Li Rui,Guo Yujuan,Zhang Yiming,Zhang Xue,Zhu Lingpeng,Yan Tianhua
International journal of molecular sciences
Salidroside (Sal) is an active ingredient that is isolated from , which has been reported to have anti-inflammatory activities and a renal protective effect. However, the role of Sal on renal fibrosis has not yet been elucidated. Here, the purpose of the current study is to test the protective effects of Sal against renal interstitial fibrosis (RIF), and to explore the underlying mechanisms using both in vivo and in vitro models. In this study, we establish the unilateral ureteric obstruction (UUO) or folic acid (FA)-induced mice renal interstitial fibrosis in vivo and the transforming growth factor (TGF)-β1-stimulated human proximal tubular epithelial cell (HK-2) model in vitro. The levels of kidney functional parameters and inflammatory cytokines in serum are examined. The degree of renal damage and fibrosis is determined by histological assessment. Immunohistochemistry and western blotting are used to determine the mechanisms of Sal against RIF. Our results show that treatment with Sal can ameliorate tubular injury and deposition of the extracellular matrix (ECM) components (including collagen Ш and collagen I). Furthermore, Sal administration significantly suppresses epithelial-mesenchymal transition (EMT), as evidenced by a decreased expression of α-SMA, vimentin, TGF-β1, snail, slug, and a largely restored expression of E-cadherin.
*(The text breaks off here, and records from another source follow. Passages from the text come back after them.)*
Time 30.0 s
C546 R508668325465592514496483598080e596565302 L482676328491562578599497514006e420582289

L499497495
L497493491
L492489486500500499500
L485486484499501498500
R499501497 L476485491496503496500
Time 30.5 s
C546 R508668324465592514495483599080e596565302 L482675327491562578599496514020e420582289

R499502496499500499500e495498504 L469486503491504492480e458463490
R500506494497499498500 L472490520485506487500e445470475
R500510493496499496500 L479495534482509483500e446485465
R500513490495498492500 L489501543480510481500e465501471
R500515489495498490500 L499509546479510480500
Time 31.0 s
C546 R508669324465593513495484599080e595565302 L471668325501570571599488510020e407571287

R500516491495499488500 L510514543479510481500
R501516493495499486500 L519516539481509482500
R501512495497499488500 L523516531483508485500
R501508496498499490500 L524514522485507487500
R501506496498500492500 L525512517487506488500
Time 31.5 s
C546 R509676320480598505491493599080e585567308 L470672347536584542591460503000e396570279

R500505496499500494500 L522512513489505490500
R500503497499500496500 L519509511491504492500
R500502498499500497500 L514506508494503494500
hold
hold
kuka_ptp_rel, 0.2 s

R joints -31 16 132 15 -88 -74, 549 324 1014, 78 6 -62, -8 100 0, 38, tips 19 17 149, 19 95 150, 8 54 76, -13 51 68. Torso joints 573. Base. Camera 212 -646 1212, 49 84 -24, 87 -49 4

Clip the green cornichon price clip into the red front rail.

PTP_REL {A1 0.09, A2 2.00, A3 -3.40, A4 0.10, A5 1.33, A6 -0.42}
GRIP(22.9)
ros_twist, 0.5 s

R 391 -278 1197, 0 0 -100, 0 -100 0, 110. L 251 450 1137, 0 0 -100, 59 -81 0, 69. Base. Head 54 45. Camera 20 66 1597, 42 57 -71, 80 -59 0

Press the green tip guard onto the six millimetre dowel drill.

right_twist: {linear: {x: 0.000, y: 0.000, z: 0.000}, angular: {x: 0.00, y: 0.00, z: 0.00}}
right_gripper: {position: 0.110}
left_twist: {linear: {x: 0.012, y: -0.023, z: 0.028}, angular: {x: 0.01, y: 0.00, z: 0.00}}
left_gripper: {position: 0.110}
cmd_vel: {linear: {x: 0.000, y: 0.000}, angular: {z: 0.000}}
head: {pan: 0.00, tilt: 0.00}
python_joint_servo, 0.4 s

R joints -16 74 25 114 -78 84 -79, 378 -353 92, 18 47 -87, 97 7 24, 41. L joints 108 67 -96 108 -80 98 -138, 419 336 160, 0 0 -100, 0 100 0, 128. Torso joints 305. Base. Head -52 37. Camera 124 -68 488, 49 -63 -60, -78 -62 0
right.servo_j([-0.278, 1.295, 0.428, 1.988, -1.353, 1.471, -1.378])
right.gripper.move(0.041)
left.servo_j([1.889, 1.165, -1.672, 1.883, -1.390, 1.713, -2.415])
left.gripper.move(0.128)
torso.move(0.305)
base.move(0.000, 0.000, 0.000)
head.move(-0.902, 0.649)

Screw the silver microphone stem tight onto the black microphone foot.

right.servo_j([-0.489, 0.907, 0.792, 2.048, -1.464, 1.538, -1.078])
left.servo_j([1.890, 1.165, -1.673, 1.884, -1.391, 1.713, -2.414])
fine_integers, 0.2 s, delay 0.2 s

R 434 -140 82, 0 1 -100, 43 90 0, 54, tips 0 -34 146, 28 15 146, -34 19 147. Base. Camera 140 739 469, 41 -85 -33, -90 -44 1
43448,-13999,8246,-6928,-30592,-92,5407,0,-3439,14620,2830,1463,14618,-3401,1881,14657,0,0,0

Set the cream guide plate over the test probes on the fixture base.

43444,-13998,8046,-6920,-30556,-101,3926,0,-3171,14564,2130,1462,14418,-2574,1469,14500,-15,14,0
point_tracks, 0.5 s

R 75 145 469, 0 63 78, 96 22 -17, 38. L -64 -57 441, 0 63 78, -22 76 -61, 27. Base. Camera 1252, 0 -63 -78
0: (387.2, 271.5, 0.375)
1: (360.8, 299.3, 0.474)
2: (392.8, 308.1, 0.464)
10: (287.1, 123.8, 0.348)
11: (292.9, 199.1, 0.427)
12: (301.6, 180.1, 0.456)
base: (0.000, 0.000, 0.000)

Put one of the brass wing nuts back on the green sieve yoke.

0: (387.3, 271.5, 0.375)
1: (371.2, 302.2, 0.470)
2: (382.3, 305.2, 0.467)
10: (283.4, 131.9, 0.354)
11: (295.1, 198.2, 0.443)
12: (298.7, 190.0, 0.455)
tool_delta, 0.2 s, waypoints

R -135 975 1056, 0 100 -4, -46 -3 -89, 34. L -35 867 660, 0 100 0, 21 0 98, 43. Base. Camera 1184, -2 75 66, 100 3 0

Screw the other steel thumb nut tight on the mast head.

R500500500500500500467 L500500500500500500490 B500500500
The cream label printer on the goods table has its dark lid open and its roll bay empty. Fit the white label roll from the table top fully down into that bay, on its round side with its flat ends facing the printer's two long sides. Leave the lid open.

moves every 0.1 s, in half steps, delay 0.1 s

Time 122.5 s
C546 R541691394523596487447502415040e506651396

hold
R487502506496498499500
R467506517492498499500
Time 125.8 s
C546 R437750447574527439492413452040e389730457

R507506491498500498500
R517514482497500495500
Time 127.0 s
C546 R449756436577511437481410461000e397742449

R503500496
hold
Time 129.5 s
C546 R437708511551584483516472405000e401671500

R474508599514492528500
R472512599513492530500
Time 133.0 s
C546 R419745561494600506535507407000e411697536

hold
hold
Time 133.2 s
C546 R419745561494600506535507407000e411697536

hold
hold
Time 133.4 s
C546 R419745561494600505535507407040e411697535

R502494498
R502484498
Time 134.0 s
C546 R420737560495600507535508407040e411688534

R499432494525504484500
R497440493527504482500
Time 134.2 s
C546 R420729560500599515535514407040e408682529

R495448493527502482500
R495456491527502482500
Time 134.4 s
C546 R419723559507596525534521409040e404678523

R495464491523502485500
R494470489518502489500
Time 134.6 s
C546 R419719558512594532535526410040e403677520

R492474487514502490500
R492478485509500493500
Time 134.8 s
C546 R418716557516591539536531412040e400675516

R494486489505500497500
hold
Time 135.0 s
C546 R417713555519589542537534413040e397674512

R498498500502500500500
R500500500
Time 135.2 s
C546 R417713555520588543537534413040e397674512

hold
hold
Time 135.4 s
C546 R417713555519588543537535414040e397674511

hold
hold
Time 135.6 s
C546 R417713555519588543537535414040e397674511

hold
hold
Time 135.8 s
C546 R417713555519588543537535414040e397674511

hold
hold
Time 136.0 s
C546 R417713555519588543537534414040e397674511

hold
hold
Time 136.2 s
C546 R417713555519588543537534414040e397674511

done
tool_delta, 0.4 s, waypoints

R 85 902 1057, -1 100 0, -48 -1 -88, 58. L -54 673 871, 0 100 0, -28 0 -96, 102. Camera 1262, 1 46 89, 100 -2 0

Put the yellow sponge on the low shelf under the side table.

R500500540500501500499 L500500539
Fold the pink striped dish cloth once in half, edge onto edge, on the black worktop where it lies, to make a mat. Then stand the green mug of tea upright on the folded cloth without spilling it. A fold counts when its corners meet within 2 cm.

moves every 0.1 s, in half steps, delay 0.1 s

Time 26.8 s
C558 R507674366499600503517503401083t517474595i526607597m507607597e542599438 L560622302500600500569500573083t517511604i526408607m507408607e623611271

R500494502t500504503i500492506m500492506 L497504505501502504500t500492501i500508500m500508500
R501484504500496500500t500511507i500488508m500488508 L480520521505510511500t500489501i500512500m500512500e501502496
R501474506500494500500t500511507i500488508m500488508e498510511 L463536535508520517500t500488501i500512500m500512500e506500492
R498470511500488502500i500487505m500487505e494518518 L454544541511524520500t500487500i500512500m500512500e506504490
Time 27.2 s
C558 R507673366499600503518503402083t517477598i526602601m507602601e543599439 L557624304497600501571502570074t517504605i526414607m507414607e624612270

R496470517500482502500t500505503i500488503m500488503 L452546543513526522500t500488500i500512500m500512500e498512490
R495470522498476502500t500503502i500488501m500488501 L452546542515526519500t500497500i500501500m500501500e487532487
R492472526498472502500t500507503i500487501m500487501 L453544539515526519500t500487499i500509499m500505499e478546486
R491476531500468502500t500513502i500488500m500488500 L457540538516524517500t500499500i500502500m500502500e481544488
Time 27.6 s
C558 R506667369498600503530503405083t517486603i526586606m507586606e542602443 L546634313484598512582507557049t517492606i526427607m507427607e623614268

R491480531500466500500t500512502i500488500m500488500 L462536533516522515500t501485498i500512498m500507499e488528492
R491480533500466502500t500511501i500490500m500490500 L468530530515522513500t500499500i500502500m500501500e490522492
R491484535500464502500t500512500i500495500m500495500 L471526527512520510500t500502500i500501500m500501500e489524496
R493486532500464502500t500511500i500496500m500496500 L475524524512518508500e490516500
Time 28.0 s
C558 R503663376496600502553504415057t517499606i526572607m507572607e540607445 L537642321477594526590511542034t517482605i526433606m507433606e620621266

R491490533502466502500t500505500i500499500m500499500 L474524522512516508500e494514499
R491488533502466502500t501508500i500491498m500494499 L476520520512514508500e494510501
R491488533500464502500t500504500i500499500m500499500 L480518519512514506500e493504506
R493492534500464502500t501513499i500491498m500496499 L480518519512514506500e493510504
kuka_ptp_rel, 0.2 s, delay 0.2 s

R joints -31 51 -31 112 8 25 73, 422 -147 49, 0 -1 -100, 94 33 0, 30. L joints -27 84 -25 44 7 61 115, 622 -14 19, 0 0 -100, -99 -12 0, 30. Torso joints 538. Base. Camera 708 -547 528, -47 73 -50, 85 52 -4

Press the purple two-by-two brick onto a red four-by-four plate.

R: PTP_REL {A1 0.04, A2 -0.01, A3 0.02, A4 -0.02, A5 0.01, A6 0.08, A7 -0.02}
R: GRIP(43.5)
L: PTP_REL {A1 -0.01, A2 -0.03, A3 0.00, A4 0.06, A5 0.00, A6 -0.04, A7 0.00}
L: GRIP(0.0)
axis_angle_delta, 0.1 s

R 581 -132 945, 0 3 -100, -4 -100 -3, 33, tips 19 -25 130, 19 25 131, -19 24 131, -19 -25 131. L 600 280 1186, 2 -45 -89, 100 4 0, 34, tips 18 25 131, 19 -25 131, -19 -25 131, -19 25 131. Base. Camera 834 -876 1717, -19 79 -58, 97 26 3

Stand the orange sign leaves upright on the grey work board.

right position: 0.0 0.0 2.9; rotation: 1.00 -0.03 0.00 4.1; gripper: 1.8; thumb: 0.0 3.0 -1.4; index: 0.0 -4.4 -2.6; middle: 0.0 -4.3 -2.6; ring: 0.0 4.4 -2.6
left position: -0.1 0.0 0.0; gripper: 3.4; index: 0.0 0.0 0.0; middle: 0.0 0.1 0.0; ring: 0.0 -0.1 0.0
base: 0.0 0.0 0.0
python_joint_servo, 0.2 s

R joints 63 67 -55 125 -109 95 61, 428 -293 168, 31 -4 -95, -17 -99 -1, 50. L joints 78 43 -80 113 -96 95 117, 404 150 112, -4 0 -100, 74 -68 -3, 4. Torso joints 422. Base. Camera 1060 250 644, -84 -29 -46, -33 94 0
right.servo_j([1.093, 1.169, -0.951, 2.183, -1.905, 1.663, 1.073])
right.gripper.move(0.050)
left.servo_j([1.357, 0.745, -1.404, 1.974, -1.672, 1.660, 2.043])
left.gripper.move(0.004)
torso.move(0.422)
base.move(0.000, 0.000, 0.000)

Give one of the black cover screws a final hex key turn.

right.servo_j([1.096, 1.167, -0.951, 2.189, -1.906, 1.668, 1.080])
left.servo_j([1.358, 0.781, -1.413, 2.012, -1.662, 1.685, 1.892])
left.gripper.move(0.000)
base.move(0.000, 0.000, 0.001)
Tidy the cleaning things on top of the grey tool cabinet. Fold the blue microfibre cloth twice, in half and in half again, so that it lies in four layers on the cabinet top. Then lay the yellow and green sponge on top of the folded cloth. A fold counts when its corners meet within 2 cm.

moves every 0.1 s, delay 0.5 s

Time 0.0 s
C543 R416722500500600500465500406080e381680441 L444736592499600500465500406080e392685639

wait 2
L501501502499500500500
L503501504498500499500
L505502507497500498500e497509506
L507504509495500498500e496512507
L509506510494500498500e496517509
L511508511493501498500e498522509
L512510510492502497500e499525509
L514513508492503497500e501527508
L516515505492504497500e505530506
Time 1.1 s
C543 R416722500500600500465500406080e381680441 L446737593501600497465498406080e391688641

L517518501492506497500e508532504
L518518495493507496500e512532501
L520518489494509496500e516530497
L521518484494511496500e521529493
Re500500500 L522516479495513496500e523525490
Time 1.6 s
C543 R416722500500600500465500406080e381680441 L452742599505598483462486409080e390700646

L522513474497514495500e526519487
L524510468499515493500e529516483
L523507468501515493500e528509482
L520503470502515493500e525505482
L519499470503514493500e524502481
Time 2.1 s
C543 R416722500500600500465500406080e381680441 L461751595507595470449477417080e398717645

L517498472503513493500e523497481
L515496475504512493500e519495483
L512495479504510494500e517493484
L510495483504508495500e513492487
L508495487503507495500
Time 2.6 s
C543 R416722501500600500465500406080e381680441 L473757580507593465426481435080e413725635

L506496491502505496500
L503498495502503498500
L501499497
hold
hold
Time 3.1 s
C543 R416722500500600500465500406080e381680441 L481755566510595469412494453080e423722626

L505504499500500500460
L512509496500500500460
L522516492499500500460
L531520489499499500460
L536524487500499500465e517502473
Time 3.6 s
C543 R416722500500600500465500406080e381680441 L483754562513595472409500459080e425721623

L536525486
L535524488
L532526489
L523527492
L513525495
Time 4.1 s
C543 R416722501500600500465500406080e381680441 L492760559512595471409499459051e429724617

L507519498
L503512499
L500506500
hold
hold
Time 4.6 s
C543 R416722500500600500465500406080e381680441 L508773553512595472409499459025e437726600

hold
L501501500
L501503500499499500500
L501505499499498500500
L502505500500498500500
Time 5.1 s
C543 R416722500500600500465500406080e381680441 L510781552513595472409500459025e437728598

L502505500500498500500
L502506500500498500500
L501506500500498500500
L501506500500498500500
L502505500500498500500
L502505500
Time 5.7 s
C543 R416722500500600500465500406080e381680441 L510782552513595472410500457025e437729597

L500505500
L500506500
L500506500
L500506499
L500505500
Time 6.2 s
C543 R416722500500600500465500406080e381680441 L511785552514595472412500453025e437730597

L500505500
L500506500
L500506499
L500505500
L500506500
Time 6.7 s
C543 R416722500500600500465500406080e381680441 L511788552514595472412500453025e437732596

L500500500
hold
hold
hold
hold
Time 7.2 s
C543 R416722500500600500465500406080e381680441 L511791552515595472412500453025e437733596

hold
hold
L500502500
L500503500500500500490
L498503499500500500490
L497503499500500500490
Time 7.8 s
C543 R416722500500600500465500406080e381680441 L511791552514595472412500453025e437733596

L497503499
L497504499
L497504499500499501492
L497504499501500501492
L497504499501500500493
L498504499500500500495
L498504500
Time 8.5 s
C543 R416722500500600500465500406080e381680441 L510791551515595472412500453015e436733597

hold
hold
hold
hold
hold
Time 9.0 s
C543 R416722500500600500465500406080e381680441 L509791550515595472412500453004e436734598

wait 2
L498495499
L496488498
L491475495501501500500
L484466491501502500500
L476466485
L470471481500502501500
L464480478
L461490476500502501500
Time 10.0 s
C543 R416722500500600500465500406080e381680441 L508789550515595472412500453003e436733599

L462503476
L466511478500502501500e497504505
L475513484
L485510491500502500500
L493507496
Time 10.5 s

Additionally, Sal also reduces the levels of serum biochemical markers (serum creatinine, Scr; blood urea nitrogen, BUN; and uric acid, UA) and decreases the release of inflammatory cytokines (IL-1β, IL-6, TNF-α). Further study revealed that the effect of Sal on renal interstitial fibrosis is associated with the lower expression of TLR4, p-IκBα, p-NF-κB and mitogen-activated protein kinases (MAPK), both in vivo and in vitro. In conclusion, Sal treatment improves kidney function, ameliorates the deposition of the ECM components and relieves the protein levels of EMT markers in mouse kidneys and HK-2 cells. Furthermore, Sal treatment significantly decreases the release of inflammatory cytokines and inhibits the TLR4/NF-κB and MAPK signaling pathways. Collectively, these results suggest that the administration of Sal could be a novel therapeutic strategy in treating renal fibrosis.